The common diabetes drug metformin could be used in patients with chronic inflammatory conditions to reduce the side effects of steroids such as serious infections, a proof of concept trial suggests.
In the phase II trial 53 patients with a range of chronic inflammatory conditions were given a median dose of 20 mg prednisolone plus metformin or placebo for 12 weeks.
While no significant changes in the primary outcome of visceral-to-subcutaneous fat area ratio were seen between the groups, patients taking metformin showed improvements in metabolic, bone, cardiovascular and inflammatory surrogate parameters.
Patients in the metformin group were also less likely to contract pneumonia (1 vs 7 events; p=0·01) or moderate-to-severe infections (2 vs 11; p=0·001), the researchers reported in their paper published in The Lancet Diabetes and Endocrinology.
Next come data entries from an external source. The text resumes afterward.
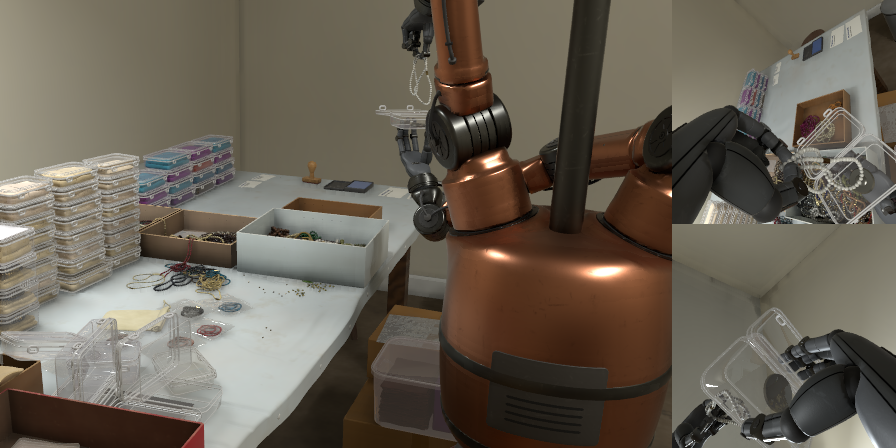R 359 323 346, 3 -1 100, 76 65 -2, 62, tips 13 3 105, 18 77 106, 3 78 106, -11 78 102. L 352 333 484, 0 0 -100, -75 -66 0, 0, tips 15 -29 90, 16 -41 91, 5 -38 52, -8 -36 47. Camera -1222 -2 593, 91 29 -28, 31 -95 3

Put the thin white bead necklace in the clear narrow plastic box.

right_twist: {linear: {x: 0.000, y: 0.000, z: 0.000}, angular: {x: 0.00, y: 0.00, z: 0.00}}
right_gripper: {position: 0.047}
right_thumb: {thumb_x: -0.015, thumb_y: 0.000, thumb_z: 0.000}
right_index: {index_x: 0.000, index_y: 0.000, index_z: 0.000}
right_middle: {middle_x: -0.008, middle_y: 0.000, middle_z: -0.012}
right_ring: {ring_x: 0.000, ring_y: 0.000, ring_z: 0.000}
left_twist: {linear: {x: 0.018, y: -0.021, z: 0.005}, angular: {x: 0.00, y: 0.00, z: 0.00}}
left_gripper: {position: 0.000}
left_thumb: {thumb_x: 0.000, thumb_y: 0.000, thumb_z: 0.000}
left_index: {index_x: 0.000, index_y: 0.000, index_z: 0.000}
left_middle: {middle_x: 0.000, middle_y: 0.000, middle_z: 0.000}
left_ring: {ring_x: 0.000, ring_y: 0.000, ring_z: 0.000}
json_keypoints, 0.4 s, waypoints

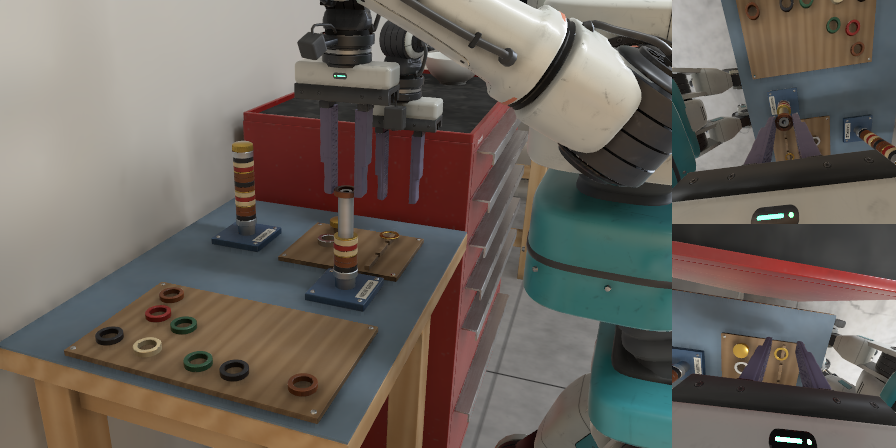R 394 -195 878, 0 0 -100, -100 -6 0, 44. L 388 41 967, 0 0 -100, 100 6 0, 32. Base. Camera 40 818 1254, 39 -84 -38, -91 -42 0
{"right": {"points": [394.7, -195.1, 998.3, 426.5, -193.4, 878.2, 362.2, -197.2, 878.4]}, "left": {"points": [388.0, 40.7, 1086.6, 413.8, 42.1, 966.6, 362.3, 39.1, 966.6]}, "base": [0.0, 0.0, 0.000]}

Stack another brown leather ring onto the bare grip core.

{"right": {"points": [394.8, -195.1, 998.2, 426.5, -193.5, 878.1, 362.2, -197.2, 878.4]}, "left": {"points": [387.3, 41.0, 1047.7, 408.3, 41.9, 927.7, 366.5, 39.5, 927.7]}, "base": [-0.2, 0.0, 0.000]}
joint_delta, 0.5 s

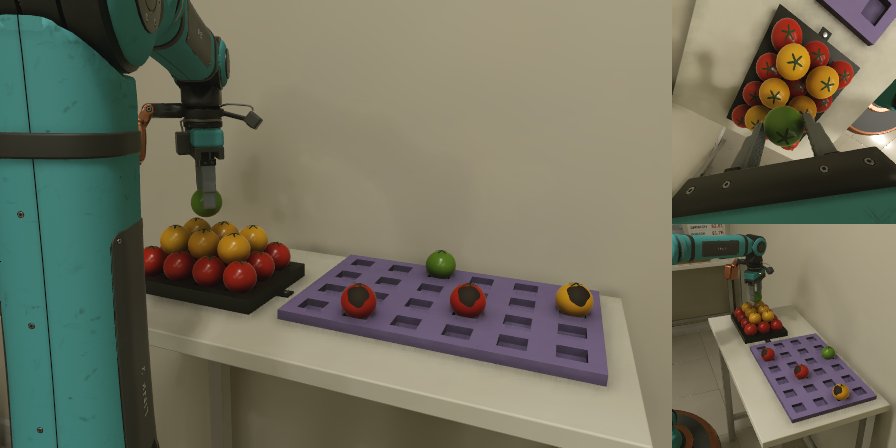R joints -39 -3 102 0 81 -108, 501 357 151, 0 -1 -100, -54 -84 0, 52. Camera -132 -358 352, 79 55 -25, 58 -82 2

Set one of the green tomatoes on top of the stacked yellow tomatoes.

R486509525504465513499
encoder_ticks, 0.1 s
Lead author Professor Márta Korbonits, Professor of Endocrinology at Barts and the London School of Medicine and Dentistry at Queen Mary, said the ‘strikingly positive’ findings suggested that a simple and immediately available intervention could improve the clinical status of patients on glucocorticoid treatment.
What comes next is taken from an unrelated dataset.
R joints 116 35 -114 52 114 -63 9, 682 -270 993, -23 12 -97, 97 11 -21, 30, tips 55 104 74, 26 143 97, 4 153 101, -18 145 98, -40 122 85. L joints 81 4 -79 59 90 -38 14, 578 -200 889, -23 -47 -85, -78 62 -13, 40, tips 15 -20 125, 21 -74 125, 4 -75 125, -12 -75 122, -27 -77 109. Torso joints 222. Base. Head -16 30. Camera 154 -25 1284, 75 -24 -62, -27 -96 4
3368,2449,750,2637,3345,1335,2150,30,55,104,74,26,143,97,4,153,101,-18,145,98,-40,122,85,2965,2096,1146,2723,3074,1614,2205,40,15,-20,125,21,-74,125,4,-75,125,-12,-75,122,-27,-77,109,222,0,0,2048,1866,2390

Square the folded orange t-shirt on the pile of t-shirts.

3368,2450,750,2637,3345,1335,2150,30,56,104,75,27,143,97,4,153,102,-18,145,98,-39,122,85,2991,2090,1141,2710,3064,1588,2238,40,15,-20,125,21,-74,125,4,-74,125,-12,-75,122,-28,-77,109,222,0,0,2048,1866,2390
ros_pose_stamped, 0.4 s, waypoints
“The results could have a huge impact on the large number of patients on long-term glucocorticoids, improving treatment-related complications and their cardiovascular prognosis,” she said.
In an accompanying comment, Martin Reincke from the Ludwig Maximilian University of Munich in Germany, said that the “stunning efficacy of metformin on these surrogate parameters might call for immediate action.”
“If metformin is capable of reversing the side-effects of glucocorticoids, why not prophylactically treat every patient exposed to excess glucocorticoids with this drug?” he asked.
However, he pointed out the very small sample size and short duration of the trial meant that a larger, phase III trial would be needed before any changes to clinical practice were made.